In the Valle de San Quintin, south of Ensenada, we saw farm workers staking young tomato plants with crooked sticks cut from the thorny brush in the surrounding desert mountains. South of Molino Viejo Highway One turns away from the coast and we entered the open desert. We didn’t see anything but rocks, brush, and cacti for hundreds of miles. By the time we reached an agricultural zone near Ciudad Constitucion, near Magdalena Bay in the State of Southern Baja, we were so far south there were green tomatoes hanging from bushy vines. But it wasn’t until we got to San Jose Del Cabo at the tip of California, below the Tropic of Cancer, and over a thousand miles south of Watsonville, that we saw red, ripe tomatoes hanging on the vine.

What surprised me most about farming in Mexico was the labor situation. Greg and I thought there would be plenty of locals looking for work. Wrong. There were lots of people working in the tomato fields, but by and large they’d come north from Southern Mexico, from the States of Oaxaca and Puebla, where wages are low. At that time, field workers in Southern Mexico earned the equivalent of five dollars a day. Field hands in the north earned closer to seven dollars for the same day’s work.

I met with Government officials in La Paz to learn the rules of doing business in Mexico. Their employment codes dated from the Revolution and dignified labor by granting to every Mexican worker a fraction of the profits of the business they worked for, above and beyond mere wages. Naturally, the workers’ cut of  yearly profits was to be pro-rated, and an employee who’d spent the whole year working for the company was due a larger piece of the profit they’ve helped create than did a newly hired worker. I expressed my amazement about the progressive spirit of this law.

“I’ve just come from a shantytown in a cactus patch where Oaxacan tomato pickers live in shacks made of garbage and share the rusty water that drips from one leaky spigot,” I said. “I don’t see them sharing in the profits of the grower/shippers they work for”

“Of course, some American businessmen may desire the services of a competent lawyer to help them understand our labor code,” said the bureaucrat, and he handed me a business card from a little stack he kept in the top drawer of his desk.

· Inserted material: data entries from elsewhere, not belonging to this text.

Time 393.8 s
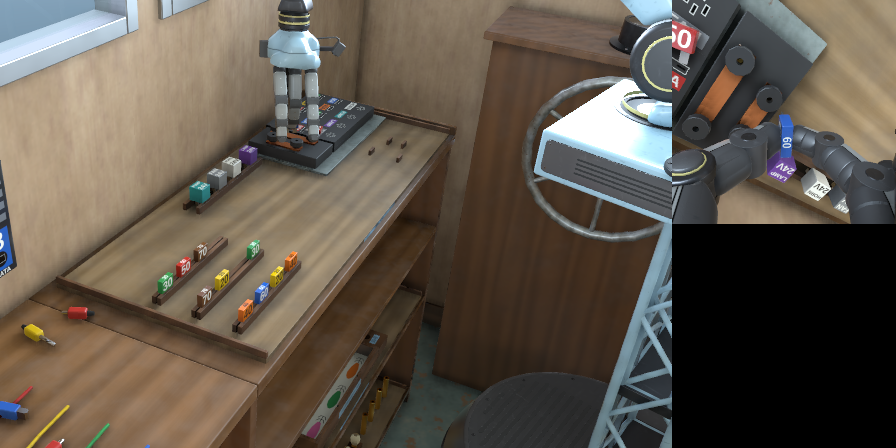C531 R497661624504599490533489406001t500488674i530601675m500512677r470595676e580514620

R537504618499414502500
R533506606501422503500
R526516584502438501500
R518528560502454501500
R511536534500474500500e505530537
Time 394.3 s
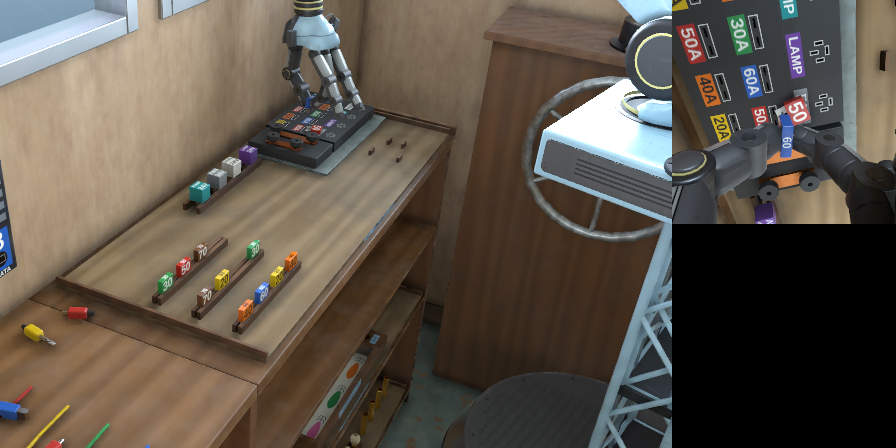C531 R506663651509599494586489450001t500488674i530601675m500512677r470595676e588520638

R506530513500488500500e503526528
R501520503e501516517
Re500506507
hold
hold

“Off the record,” said the lawyer, “well-intentioned foreign employers that upset the natural equilibrium of life in Mexico by over-paying for labor may find their generosity is misplaced and leads to regrettable consequences.”

I know people make an honorable, honest, and sustainable business out of growing organic tomatoes in Mexico and shipping them north. My friends at Jacobs Farm of Pescadero/ Los Ejidos Del Cabo come to mind. More than anyone, they’re responsible for making organic Sungold cherry tomatoes ubiquitous in upscale U.S. markets throughout the winter months. But growing off-season tomatoes for the U.S. market isn’t for me. Frankly, the way airlines are having problems these days, flying cargoes of tomatoes across the northern hemisphere seems too much of a gamble, anyway. I’m happiest planting tomatoes when the risk of frost is low. I know that if I wait until the soil is warm to plant my tomatoes the sun will probably smile on me, and sometime around the end of June, Mother Nature willing— “ka-ching!”—  the tomato patch will come up cherries.